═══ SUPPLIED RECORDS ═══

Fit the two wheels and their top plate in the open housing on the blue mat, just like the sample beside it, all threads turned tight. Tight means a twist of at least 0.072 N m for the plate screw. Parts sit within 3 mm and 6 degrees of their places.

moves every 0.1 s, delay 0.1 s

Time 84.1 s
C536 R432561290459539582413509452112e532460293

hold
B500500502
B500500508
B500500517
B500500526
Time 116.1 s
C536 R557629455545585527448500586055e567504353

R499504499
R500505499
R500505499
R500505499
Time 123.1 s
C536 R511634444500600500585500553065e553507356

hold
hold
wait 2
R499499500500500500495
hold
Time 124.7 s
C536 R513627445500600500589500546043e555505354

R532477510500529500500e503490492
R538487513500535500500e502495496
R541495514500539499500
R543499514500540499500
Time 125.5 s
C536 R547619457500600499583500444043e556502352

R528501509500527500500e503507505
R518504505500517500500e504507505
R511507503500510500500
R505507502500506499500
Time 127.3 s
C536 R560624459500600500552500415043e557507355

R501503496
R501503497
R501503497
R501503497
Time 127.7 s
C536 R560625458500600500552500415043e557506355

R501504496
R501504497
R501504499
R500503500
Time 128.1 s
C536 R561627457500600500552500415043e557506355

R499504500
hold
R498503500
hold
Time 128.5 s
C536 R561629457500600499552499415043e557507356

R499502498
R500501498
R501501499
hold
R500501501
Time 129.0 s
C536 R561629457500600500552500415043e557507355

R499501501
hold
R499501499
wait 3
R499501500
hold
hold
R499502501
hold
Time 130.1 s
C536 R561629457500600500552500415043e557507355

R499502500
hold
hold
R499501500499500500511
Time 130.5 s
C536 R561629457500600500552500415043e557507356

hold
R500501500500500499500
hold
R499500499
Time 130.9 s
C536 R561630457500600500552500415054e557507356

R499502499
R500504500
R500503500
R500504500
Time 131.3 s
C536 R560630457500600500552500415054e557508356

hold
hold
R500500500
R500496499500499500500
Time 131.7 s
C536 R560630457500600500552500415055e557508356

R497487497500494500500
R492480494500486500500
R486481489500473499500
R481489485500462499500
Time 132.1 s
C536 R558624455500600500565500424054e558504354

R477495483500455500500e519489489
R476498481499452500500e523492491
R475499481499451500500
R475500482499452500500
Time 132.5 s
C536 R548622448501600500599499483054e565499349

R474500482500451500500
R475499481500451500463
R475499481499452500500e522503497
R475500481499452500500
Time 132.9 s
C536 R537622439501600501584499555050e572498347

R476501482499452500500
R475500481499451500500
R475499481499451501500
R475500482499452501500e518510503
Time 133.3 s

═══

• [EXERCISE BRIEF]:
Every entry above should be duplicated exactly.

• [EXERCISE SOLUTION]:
Fit the two wheels and their top plate in the open housing on the blue mat, just like the sample beside it, all threads turned tight. Tight means a twist of at least 0.072 N m for the plate screw. Parts sit within 3 mm and 6 degrees of their places.

moves every 0.1 s, delay 0.1 s

Time 84.1 s
C536 R432561290459539582413509452112e532460293

hold
B500500502
B500500508
B500500517
B500500526
Time 116.1 s
C536 R557629455545585527448500586055e567504353

R499504499
R500505499
R500505499
R500505499
Time 123.1 s
C536 R511634444500600500585500553065e553507356

hold
hold
wait 2
R499499500500500500495
hold
Time 124.7 s
C536 R513627445500600500589500546043e555505354

R532477510500529500500e503490492
R538487513500535500500e502495496
R541495514500539499500
R543499514500540499500
Time 125.5 s
C536 R547619457500600499583500444043e556502352

R528501509500527500500e503507505
R518504505500517500500e504507505
R511507503500510500500
R505507502500506499500
Time 127.3 s
C536 R560624459500600500552500415043e557507355

R501503496
R501503497
R501503497
R501503497
Time 127.7 s
C536 R560625458500600500552500415043e557506355

R501504496
R501504497
R501504499
R500503500
Time 128.1 s
C536 R561627457500600500552500415043e557506355

R499504500
hold
R498503500
hold
Time 128.5 s
C536 R561629457500600499552499415043e557507356

R499502498
R500501498
R501501499
hold
R500501501
Time 129.0 s
C536 R561629457500600500552500415043e557507355

R499501501
hold
R499501499
wait 3
R499501500
hold
hold
R499502501
hold
Time 130.1 s
C536 R561629457500600500552500415043e557507355

R499502500
hold
hold
R499501500499500500511
Time 130.5 s
C536 R561629457500600500552500415043e557507356

hold
R500501500500500499500
hold
R499500499
Time 130.9 s
C536 R561630457500600500552500415054e557507356

R499502499
R500504500
R500503500
R500504500
Time 131.3 s
C536 R560630457500600500552500415054e557508356

hold
hold
R500500500
R500496499500499500500
Time 131.7 s
C536 R560630457500600500552500415055e557508356

R497487497500494500500
R492480494500486500500
R486481489500473499500
R481489485500462499500
Time 132.1 s
C536 R558624455500600500565500424054e558504354

R477495483500455500500e519489489
R476498481499452500500e523492491
R475499481499451500500
R475500482499452500500
Time 132.5 s
C536 R548622448501600500599499483054e565499349

R474500482500451500500
R475499481500451500463
R475499481499452500500e522503497
R475500481499452500500
Time 132.9 s
C536 R537622439501600501584499555050e572498347

R476501482499452500500
R475500481499451500500
R475499481499451501500
R475500482499452501500e518510503
Time 133.3 s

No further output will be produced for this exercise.